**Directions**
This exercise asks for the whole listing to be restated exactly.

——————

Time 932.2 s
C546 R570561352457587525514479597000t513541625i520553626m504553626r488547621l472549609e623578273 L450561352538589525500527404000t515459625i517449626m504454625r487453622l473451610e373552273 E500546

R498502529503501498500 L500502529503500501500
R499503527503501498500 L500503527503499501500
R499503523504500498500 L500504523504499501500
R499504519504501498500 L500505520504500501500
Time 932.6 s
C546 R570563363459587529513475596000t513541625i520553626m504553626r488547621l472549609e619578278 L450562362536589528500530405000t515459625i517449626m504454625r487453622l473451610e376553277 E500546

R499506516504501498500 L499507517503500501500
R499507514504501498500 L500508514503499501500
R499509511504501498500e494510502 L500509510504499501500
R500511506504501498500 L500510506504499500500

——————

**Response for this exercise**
Time 932.2 s
C546 R570561352457587525514479597000t513541625i520553626m504553626r488547621l472549609e623578273 L450561352538589525500527404000t515459625i517449626m504454625r487453622l473451610e373552273 E500546

R498502529503501498500 L500502529503500501500
R499503527503501498500 L500503527503499501500
R499503523504500498500 L500504523504499501500
R499504519504501498500 L500505520504500501500
Time 932.6 s
C546 R570563363459587529513475596000t513541625i520553626m504553626r488547621l472549609e619578278 L450562362536589528500530405000t515459625i517449626m504454625r487453622l473451610e376553277 E500546

R499506516504501498500 L499507517503500501500
R499507514504501498500 L500508514503499501500
R499509511504501498500e494510502 L500509510504499501500
R500511506504501498500 L500510506504499500500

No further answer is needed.